The Theatreguide.London Review
In 1928 James Joyce was in Paris writing Finnegans Wake, living with his wife Nora, their adult son and daughter, and the son's rich but married American mistress, when he took on as a secretary the young Samuel Beckett.
Michael Hastings' new play about this household is thus an opportunity for some potentially fascinating biography (Who among us knew about the son and daughter?) as well as some what-if guessing at psychology (How did the master of language get along with the master of silence?)
What isn't really there, is a play.
Hastings spends more than half his time just setting up the situation and having some fun with the idea that the bohemian Joyces were at heart the most conventional of Irish Catholics. Nora, for example, is deeply upset that her son and his lady friend share a bed, and offers as an alternative that the mistress have a nominal bedroom down the hall and just visit her son's room every night - that way, she hopes, the maid won't know.

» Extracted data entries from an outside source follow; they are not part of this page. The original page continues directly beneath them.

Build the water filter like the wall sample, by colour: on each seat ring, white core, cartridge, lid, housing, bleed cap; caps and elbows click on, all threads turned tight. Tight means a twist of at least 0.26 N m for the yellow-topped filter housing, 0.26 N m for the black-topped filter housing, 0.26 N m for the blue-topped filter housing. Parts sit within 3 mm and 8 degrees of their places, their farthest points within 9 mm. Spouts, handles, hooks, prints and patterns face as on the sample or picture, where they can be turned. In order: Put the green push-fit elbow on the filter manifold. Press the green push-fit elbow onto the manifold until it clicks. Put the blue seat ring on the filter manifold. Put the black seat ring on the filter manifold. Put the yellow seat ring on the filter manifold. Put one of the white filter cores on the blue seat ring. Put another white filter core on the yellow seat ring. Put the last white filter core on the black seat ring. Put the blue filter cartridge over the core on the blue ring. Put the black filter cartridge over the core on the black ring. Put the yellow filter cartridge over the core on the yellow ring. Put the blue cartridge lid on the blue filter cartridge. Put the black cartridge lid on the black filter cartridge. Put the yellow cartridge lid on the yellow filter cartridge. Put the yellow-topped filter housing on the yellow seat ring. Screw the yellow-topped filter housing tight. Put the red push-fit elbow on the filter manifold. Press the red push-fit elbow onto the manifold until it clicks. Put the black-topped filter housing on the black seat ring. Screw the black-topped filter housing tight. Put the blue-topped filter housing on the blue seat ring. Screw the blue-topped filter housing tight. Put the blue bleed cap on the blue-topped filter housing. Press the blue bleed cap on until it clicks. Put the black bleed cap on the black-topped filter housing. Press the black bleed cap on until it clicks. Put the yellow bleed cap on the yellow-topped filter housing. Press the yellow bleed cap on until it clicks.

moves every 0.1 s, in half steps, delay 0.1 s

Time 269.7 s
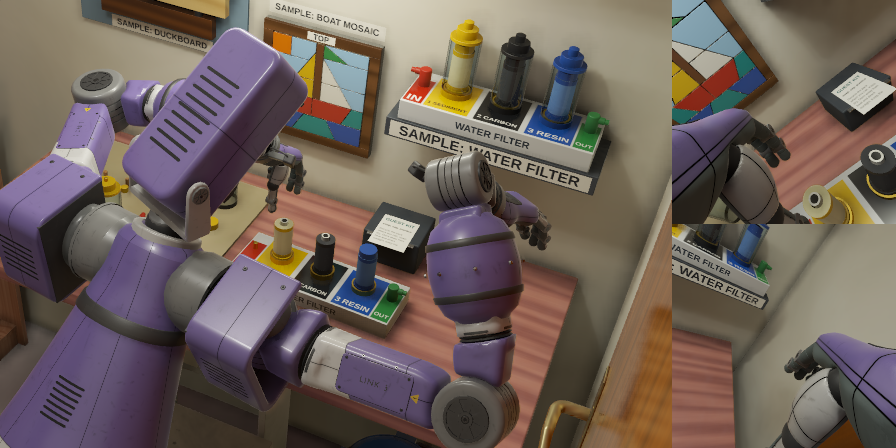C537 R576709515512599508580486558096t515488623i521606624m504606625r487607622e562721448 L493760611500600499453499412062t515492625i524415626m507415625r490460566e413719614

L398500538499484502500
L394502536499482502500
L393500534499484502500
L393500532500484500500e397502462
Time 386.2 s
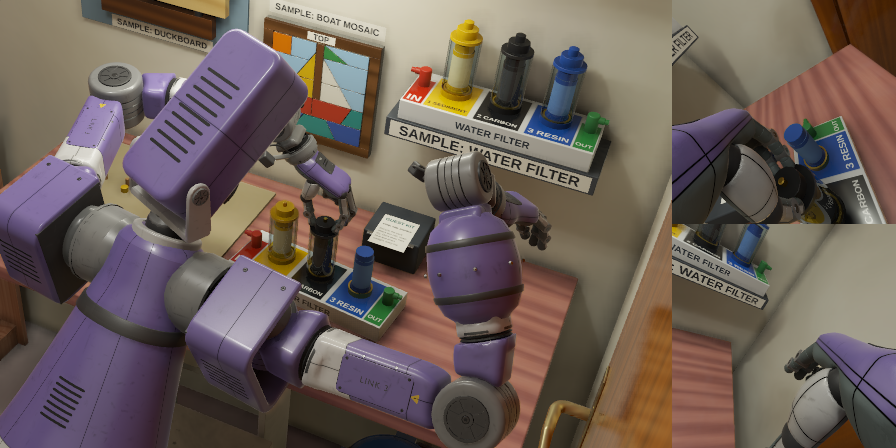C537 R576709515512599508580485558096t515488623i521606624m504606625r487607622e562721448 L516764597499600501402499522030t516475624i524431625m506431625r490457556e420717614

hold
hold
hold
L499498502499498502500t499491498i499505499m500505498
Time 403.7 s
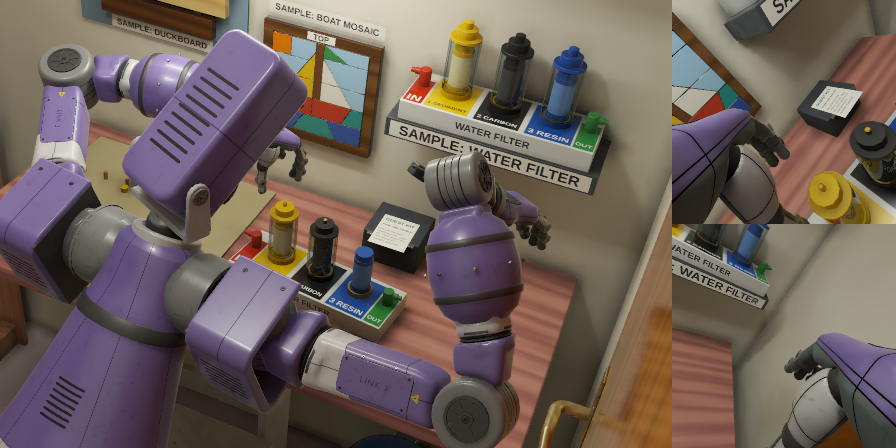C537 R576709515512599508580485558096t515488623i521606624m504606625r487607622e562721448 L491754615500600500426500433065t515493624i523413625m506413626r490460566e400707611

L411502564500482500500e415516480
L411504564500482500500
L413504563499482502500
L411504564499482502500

It isn't until Act Two that Hastings decides his play is actually about the daughter Lucia, an erratic and probably schizophrenic woman who, the author imagines, can paradoxically only hang on to reality through rather sweet fantasies of a love affair with Beckett.
As she wanders in and out of loony bins, the others react characteristically, Nora pretending everything is all right as long as they don't talk about it, James in total denial, the brother and his lady trying to get on with their lives, and Beckett well-meaning but out of his depth.

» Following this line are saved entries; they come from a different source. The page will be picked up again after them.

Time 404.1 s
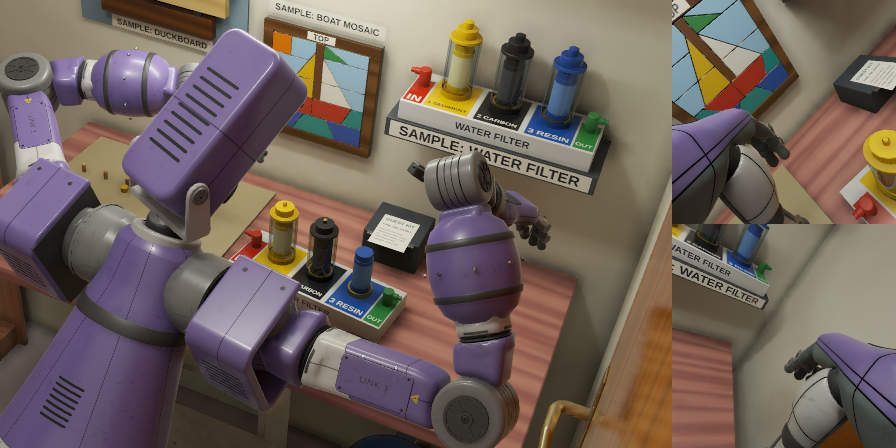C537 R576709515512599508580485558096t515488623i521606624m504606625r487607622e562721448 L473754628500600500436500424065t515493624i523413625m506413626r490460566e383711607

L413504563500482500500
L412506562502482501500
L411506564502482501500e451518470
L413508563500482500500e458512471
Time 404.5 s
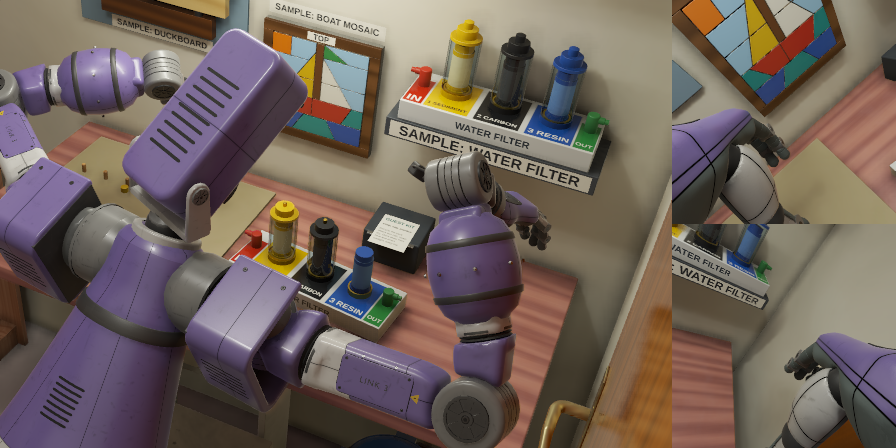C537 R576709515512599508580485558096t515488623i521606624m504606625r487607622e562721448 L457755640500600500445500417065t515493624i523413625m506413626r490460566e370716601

And that's about it. Eventually the play stops, not really ending. Hastings has a long essay in the programme (always an admission of failure to say what he wanted to in the play) in which he signs on to the feminist-historian thesis that Lucia was misunderstood, unappreciated, misdiagnosed and probably an incest victim. But none of that is in the script.

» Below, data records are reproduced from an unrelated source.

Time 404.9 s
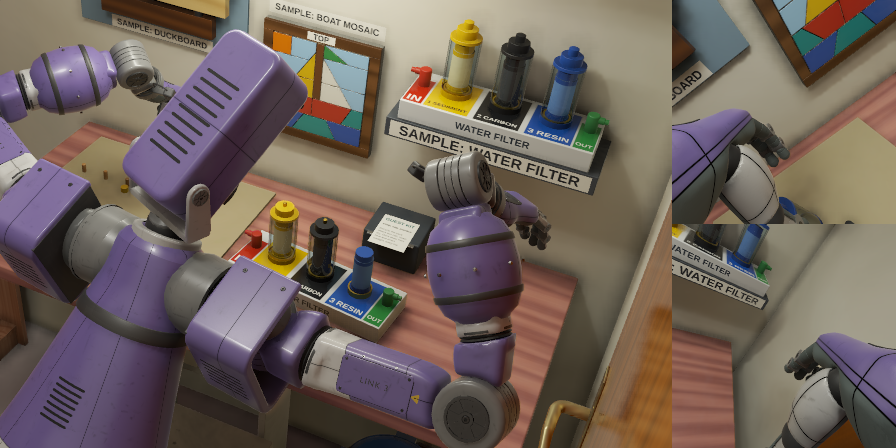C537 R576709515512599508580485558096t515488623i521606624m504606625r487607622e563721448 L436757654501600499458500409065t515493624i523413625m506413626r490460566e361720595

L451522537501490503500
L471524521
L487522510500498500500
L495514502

What we get is a nice showcase for Imelda Staunton as Nora, running a gamut of characterisation and acting from broad comic to deeply unhappy to quietly heroic. As Lucia, Romola Garai does a lot of what looks like acting - you know, flouncing about, doing strange things with her voice, and the like - and only succeeds in fighting the playwright's thesis and convincing us that Lucia was mad as a hatter.
Dermot Crowley plays Joyce as so lost in his mental world of made-up words that he can barely notice reality, much less cope with it, and does succeed in suggesting that he has retreated to that world precisely because he can't cope with this one. Daniel Weyman makes Beckett a total cipher, rarely doing more than looking aghast and bewildered in the manner that Jeremy Irons patented years ago.
Director Edward Hall keeps everything moving and does draw as much as possible out of the comic and melodramatic set pieces, but is unable to give any shape or meaning to this string of anecdotes and character sketches. Francis O'Connor's set is unnecessarily elaborate, busy and obtrusive.